Лепесток по-прежнему отбивается от Замка.
– Эй, Фитиль! – кричит она. – Улепётывай, пока старуха не схватила тебя!
– Нет, я тебя не брошу!
– Хотя бы один из нас должен спастись!
– А ну, Замок, отпирай ворота! – рявкает Старуха Богги. Она хватает и волочит Лепестка за руку, сдавливая своим железным напёрстком.
– Скорее же, – говорит Лепесток. – Ты должен выбраться за нас обоих!
Живот сводит. Унести ноги, но бросить друга – гораздо хуже, чем неудачная попытка бегства. Это изощрённое наказание, которое вполне в духе Старухи Богги.
Гремя связкой ключей, Замок ищет нужный, чтобы отпереть ворота.
– Пожалуй, медлить не стоит, – остерегает Папаша Хэрн. И, повернувшись к оленю, щёлкает языком. – Поторопись-ка, нам пора.
– Как же так… – бормочу я, но слова замирают у меня на губах. Человечек под стеклянным колпаком, которого старуха держала на каминной полке, был эльфом – теперь в этом нет сомнений. И если мои новые друзья тоже угодят под колпак…
Пока Замок ещё возится с ключами, олень склоняет голову и эльфы забираются к нему на рога.
– Сцапай их! Они не должны улизнуть! – рычит Старуха Богги, волоча Лепестка за собой по двору.
Эльфы обвязываются верёвкой, свитой из листьев, и накидывают её на оленьи рога, чтобы не свалиться по пути.
На душе скребут кошки, когда мы трогаемся, так и не выручив друга.
– Никогда не забуду тебя! – кричу я Лепестку.
– И я тоже тебя не забуду! – отзывается она, растворяясь вслед за старухой в темноте крыльца.
Вытянув шею, олень скачет по дороге до луга, потом мчится сквозь травы всё быстрее, летит галопом во всю прыть. Я покрепче хватаюсь за его гриву. Мы рассекаем дикие просторы, напитанные лунным блеском. Мне горестно из-за Лепестка, но свежий ветер, который хлещет в лицо, помогает воспрянуть духом. Вдыхаю глубоко-глубоко, и кажется, будто я впервые дышу по-настоящему. Смотрю на эльфов, привязавшихся к оленьим рогам, а потом оборачиваюсь – позади лишь серебристо-синий луг.
В небе моргают яркие звёзды. Невозможно поверить, что всё это – правда, что я вырвался из Харклайтса и меня несёт на своей спине сказочное животное, дерево-олень.

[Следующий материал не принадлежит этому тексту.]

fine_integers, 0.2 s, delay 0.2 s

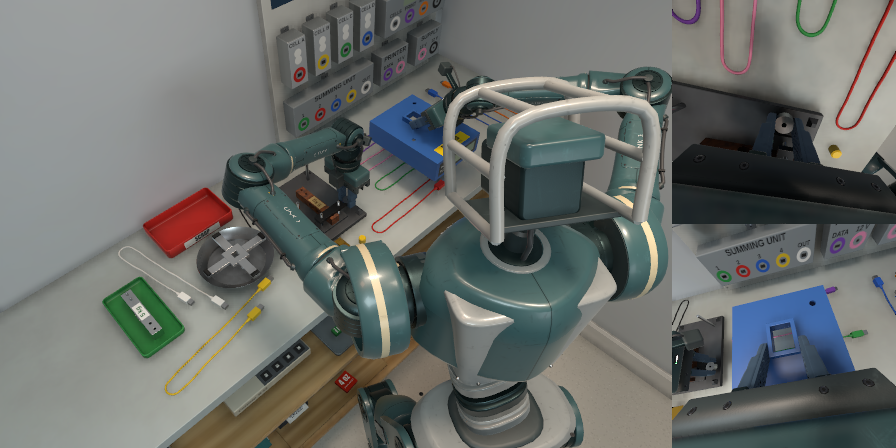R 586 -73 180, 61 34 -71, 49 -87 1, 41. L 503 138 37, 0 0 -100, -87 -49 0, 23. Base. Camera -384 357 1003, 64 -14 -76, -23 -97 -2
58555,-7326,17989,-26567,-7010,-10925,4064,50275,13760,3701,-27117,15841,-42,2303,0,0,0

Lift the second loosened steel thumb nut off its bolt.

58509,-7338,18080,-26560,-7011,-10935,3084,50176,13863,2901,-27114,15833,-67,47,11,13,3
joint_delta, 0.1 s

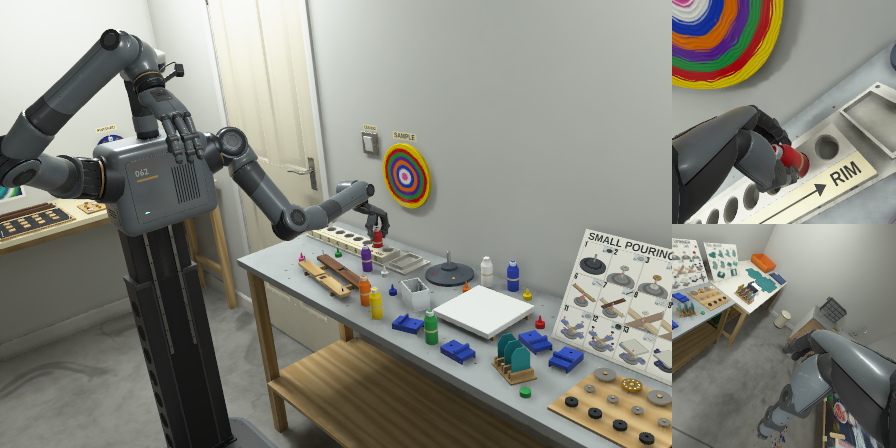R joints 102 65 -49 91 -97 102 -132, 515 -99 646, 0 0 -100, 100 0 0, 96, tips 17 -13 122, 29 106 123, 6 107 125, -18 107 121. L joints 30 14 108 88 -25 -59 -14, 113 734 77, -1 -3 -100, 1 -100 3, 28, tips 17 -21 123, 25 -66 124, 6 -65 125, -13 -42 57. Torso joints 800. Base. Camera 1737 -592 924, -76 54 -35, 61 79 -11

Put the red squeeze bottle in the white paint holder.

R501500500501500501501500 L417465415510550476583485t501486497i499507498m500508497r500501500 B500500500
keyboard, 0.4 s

И я сильнее сжимаю шершавую гриву-кору.
Чудо – вот оно.
Далеко позади мерцают огоньки Харклайтса.
У меня снова прихватывает живот. Старуха расправится с Лепестком, и это ужасно. Если бы я сразу забрался на оленя вслед за ней, то мы бы оба спаслись и вместе мчались сейчас на его широкой спине.
– Я вернусь за тобой, – шепчу я, – и вытащу тебя оттуда.

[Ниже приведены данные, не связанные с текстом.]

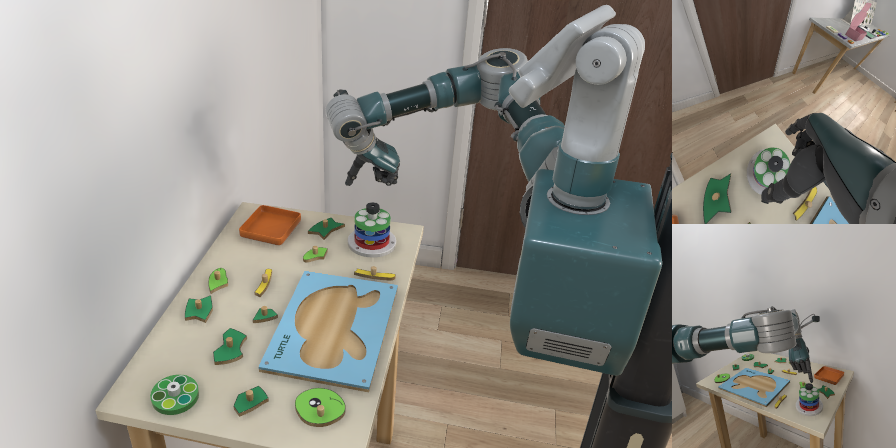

Смотрю вперёд, потом на эльфов. Интересно, куда всё-таки мы едем и что у них за дом? Может, они живут на деревьях? Или в домиках вроде тех, что я мастерил из спичек?
На горизонте вырисовываются тёмные очертания леса, который всё ближе и ближе, – могучая стена деревьев.
Олень замедляет бег, идёт плавной поступью. Едва мы оказываемся в лесу, малышка в колыбели снова засыпает. Деревья – точно великаны, они выше нашей спичечной фабрики, и их так много, что не сосчитать. Вековые гиганты с морщинистыми стволами и длиннющими иссохшими ветками. Громадные сосны – лесные сторожа. Лепестку понравилось бы здесь. Она всегда любила сочинять истории про лес.
Долгое время мы едем молча, прислушиваясь к ночным звукам. В полосе лунного света Папаша Хэрн указывает на ежа – раньше я видел их только в газетах. Ухает сова. А потом раздаётся хриплый визг, от которого стынет кровь в жилах. Вцепляюсь в оленя крепче.
– Лисы это, – шёпотом говорит Папаша Хэрн. – Плутуют.
В Харклайтсе по ночам тишь. В шесть часов вечера замолкает Машина, и после этого единственный звук – тиканье настенных часов в холле. Но здесь всё совсем иначе, тишина чащи полна звуков. Непонятно, как эльфы умудряются спать.